Cook County News Herald

PUC discusses preliminary budget




Grand Marais Public Utilities Commission (PUC) met Wednesday, October 18 and looked over an initial budget for 2018.

City Administrator Mike Roth attended a Southern Minnesota Municipal Power Agency (SMMPA) meeting the week before and reported that SMMPA wasn’t calling for a rate hike for next year.

But instead, SMMPA presented a variety of circumstances that could cause a rate hike in 2018, Roth told the board.

SMMPA generates and sells electricity to 18 nonprofit, municipally-owned member utilities, with Grand Marais being one of those members.

A topic of discussion was the city’s wastewater plant. Since receiving notice in the summer of 2016, Grand Marais staff has continued talks with the Minnesota Pollution Control Agency (MPCA) over the agency’s request that the city keep its effluent below 1.3 nanograms per liter of mercury in its treated water.

Grand Marais is one of 12 communities whose treated water goes into Lake Superior. All of those cities have been asked by MPCA to meet the new mercury limit.

The city has hired Advanced Engineering Ae2S, an environmental and civil engineering company headquartered in Grand Forks, North Dakota, to do a facilities study.

PUC board chair Karl Hansen said because of the MPCA request the board is looking at potentially upgrading the entire plant, which he said was 20-25 years old.

Every five years MPCA issues new wastewater permits to cities, and the permit for Grand Marais has expired.

Another big unknown, said Hansen, was the work that would be done on the city storm sewer system when the state redoes Highway 61 through town. That work will be done in the summer of 2019.

“How much is that going to cost? A couple of hundred thousand dollars? Maybe more. We don’t know at this time,” said Hansen.

A piece of good news was that due to a recent decision by the SMMPA board to pay a substantial rate for solar generated power, the city was going to be able to afford to install solar panels on the almost completed public facilities building.

For almost one year the PUC has been discussing the possibility of installing solar panels on the public works facility which is located on the old Tomteboda Motel property.

As solar power technology has advanced and the price to purchase and install more efficient solar panels has decreased, it has become more common for units of government and private citizens to pursue this application of clean electrical generation.

At the July 20 PUC meeting board member George Wilkes made a motion seconded by Tim Kennedy to ask the Grand Marais City Council to investigate installing a 10 to 30 kW solar PV system for the public works facility.
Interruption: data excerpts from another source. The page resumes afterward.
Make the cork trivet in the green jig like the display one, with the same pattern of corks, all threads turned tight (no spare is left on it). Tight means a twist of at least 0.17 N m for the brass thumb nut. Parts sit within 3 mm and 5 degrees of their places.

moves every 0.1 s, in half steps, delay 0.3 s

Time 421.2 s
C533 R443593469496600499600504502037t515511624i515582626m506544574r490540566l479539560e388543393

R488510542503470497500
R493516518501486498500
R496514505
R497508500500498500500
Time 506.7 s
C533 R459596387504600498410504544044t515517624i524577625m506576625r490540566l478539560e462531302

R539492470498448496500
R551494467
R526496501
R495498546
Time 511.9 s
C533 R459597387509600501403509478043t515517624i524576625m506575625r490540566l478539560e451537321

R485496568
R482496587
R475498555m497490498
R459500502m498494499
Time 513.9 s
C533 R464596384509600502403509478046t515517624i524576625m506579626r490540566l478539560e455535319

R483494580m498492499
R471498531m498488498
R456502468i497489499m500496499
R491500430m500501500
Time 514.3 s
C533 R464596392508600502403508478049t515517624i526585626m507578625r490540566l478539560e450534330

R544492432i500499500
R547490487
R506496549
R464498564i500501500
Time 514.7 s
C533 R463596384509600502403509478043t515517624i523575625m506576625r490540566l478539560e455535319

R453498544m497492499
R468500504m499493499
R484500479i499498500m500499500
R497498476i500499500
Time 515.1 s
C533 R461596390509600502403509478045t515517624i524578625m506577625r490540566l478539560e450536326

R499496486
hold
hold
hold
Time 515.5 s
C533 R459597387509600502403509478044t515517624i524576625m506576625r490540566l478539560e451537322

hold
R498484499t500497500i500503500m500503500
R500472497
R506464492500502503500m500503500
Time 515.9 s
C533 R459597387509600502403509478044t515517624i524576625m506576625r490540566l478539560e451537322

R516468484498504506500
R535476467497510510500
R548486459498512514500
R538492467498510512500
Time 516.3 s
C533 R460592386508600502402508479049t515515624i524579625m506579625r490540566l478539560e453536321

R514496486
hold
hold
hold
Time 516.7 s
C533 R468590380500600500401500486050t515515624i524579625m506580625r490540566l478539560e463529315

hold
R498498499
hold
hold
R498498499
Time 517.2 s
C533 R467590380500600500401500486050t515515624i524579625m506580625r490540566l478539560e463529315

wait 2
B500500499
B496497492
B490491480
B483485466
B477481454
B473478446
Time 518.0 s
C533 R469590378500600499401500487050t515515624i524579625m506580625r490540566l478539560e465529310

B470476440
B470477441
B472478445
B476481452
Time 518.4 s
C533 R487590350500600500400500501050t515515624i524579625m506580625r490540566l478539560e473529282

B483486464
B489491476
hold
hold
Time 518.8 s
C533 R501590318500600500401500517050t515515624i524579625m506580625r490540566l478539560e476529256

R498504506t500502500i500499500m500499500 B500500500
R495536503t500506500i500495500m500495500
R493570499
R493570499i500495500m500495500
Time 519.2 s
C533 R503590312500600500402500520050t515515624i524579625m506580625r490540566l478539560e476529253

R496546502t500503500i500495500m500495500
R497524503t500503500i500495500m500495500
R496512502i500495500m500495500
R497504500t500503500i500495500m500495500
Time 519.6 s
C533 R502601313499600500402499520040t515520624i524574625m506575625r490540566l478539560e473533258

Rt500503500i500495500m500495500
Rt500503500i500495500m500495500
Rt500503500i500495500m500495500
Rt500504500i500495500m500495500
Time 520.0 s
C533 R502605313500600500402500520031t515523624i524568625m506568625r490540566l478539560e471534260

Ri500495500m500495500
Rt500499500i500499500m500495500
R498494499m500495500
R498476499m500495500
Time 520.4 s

Board chair Karl Hansen voted with Wilkes and Kennedy to pass the motion unanimously.

Solar panels will be installed on the southwest side of the roof. Just how many will be put up and when they will be connected isn’t known at this time, said Hansen, who added that the electricians currently working on the public works facility building were placing wiring and electrical features that would ease the transition of putting in the solar panels.